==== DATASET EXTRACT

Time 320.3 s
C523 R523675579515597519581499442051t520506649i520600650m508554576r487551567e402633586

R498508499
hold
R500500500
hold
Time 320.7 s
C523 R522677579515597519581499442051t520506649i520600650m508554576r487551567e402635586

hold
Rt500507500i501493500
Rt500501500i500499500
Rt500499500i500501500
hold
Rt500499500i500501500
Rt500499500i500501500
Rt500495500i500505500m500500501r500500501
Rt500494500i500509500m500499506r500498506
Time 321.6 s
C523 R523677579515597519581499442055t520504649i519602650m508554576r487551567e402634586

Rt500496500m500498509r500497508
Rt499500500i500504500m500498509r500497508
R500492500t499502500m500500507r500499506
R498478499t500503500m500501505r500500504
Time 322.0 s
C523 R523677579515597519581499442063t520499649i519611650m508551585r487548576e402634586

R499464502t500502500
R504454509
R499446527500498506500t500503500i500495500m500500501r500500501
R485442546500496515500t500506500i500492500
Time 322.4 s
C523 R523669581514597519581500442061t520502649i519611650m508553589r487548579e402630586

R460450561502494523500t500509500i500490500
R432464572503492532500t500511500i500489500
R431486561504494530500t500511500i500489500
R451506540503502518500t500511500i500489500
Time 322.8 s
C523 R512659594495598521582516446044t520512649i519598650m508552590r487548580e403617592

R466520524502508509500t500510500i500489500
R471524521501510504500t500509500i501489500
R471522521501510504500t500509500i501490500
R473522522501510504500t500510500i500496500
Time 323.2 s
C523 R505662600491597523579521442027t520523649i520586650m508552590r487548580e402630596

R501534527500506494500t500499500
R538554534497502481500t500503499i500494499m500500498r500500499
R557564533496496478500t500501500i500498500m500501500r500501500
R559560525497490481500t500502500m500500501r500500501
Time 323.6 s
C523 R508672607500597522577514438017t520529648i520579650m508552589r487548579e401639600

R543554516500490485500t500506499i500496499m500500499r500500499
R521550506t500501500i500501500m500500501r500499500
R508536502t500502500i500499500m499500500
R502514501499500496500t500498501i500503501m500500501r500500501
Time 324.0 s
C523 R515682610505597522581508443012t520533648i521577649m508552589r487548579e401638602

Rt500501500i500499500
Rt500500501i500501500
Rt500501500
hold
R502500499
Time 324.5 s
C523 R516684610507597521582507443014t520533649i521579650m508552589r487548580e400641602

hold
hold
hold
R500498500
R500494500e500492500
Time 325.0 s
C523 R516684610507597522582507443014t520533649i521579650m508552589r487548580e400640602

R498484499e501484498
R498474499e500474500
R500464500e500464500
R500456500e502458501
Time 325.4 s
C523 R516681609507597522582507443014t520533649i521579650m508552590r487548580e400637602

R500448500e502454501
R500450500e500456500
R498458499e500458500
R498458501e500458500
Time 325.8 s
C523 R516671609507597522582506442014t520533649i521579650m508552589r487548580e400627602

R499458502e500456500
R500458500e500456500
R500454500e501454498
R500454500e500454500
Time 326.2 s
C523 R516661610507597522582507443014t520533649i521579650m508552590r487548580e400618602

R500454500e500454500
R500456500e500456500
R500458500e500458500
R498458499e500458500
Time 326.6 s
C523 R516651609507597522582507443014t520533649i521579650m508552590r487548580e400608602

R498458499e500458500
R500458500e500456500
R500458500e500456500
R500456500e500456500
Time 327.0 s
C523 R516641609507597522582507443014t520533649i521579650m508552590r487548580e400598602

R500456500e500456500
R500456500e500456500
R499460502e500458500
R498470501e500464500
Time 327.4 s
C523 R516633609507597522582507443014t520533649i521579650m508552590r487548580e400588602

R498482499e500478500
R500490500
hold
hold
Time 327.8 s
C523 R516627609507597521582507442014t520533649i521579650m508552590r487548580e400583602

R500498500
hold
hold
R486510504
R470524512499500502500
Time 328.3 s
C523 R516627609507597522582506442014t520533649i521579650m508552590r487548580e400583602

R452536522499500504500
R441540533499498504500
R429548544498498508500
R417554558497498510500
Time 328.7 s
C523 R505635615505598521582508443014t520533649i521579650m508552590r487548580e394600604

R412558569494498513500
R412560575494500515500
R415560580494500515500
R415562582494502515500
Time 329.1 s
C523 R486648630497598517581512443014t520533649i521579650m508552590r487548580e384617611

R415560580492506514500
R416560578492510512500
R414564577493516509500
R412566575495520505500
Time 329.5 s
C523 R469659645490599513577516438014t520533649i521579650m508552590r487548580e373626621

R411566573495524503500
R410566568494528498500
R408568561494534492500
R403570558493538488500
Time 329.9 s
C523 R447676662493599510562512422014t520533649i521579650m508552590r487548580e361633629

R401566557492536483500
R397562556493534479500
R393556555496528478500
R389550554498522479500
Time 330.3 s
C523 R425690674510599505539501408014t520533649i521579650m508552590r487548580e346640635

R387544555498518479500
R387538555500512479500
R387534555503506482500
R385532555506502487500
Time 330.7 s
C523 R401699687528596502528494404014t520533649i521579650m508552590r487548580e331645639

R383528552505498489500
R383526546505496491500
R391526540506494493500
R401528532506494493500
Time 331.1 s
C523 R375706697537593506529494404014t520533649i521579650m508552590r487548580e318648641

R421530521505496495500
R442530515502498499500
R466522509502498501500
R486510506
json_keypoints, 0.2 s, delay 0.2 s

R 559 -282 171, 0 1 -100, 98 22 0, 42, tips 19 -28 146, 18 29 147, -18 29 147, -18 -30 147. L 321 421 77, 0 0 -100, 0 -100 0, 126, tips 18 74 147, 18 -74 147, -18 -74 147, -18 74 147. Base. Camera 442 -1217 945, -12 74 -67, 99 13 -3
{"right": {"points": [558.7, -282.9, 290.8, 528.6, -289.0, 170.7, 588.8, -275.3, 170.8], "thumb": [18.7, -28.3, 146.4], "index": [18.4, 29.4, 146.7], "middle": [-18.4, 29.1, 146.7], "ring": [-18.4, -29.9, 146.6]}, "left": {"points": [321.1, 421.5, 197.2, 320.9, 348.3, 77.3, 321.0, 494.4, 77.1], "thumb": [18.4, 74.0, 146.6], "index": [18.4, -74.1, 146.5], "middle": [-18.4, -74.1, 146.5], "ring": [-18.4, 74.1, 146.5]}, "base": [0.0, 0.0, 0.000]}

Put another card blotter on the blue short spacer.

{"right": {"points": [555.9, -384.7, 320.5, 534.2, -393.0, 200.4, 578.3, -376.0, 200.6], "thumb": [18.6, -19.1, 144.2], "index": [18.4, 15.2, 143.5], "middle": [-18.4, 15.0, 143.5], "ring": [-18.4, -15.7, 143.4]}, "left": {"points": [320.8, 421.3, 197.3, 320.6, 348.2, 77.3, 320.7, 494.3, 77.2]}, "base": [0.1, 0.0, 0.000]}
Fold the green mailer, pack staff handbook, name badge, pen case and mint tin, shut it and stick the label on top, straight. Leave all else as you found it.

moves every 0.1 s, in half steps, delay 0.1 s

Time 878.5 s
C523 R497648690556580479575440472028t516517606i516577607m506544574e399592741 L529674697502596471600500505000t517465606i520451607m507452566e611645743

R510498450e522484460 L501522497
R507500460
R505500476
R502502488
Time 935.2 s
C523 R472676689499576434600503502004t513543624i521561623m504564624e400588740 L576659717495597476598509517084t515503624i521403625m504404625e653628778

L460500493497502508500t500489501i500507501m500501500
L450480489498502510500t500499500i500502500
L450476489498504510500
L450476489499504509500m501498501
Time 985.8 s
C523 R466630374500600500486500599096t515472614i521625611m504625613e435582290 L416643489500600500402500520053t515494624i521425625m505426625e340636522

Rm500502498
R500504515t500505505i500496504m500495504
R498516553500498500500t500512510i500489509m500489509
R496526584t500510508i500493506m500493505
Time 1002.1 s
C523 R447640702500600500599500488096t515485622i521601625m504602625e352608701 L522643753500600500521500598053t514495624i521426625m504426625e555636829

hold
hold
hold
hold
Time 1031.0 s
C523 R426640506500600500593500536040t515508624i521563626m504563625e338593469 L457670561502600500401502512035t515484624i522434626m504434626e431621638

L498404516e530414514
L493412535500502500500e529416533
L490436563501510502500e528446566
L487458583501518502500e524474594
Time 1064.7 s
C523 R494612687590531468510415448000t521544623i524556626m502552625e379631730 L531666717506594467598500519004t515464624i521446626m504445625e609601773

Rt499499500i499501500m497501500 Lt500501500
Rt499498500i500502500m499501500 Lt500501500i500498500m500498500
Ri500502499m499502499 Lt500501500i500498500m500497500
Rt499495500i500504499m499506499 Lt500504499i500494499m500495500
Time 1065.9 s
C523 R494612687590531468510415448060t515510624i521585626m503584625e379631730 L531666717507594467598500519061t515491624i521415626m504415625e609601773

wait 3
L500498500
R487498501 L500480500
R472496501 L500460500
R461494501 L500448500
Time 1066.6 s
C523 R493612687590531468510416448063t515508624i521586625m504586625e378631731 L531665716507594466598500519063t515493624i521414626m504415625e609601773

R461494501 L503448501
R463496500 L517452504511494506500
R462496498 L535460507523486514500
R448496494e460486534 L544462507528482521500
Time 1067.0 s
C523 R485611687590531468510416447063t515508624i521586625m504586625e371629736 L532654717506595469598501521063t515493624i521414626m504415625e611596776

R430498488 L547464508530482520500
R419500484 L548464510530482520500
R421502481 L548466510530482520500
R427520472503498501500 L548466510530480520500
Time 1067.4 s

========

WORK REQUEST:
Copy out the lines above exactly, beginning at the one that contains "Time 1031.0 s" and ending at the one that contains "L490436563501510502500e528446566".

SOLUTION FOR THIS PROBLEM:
Time 1031.0 s
C523 R426640506500600500593500536040t515508624i521563626m504563625e338593469 L457670561502600500401502512035t515484624i522434626m504434626e431621638

L498404516e530414514
L493412535500502500500e529416533
L490436563501510502500e528446566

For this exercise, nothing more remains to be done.